This is an Innovation Seed Fund awarded to Dr Carmen Unzu at Fundación para la Investigación Médica Aplicada, Spain. It started in April 2025.
Background
Hearing loss is the most common sensory loss, with around 430 million people affected worldwide. Around 1-2 babies out of every thousand born each year have some degree of hearing loss, and for half of them, their hearing loss is genetic. It might be possible to treat some types of genetic hearing loss using gene-based therapies.
A gene therapy for otoferlin-linked hearing loss, a genetic form of hearing loss, is currently being tested in clinical trials. It uses a small virus which is modified to deliver the gene therapy to cells in the inner ear without being able to infect any other cells. The initial results suggest that children in the trials are gaining the ability to hear after treatment, which is a big step forward for the use of gene therapy to treat hearing loss.
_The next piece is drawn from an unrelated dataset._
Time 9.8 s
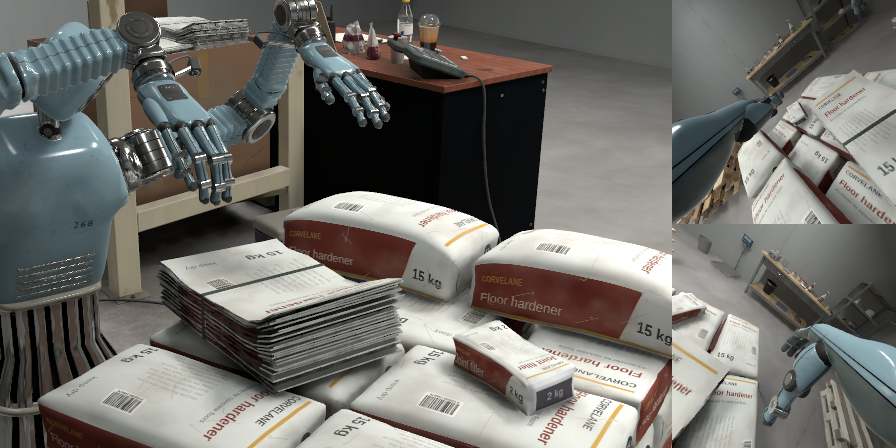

Another method that is showing promise in genetic therapies is gene editing. Unlike traditional gene therapies, which carry a new version of a gene into a cell to treat a condition, gene editing makes direct changes to the cell’s own DNA, meaning that the changes will likely persist for the lifetime of the cell and may therefore be more effective than traditional gene therapies
Aim
In this project, the researchers will study the safety and effectiveness of a gene editing method based on a technique called CRISPR-Cas to treat the most common form of genetic hearing loss and develop systems to deliver the gene editing technology to specific inner ear cells as effectively as possible.
Benefit
This project will advance the development of gene-based treatments for hearing loss and could ultimately benefit many people affected by genetic hearing loss.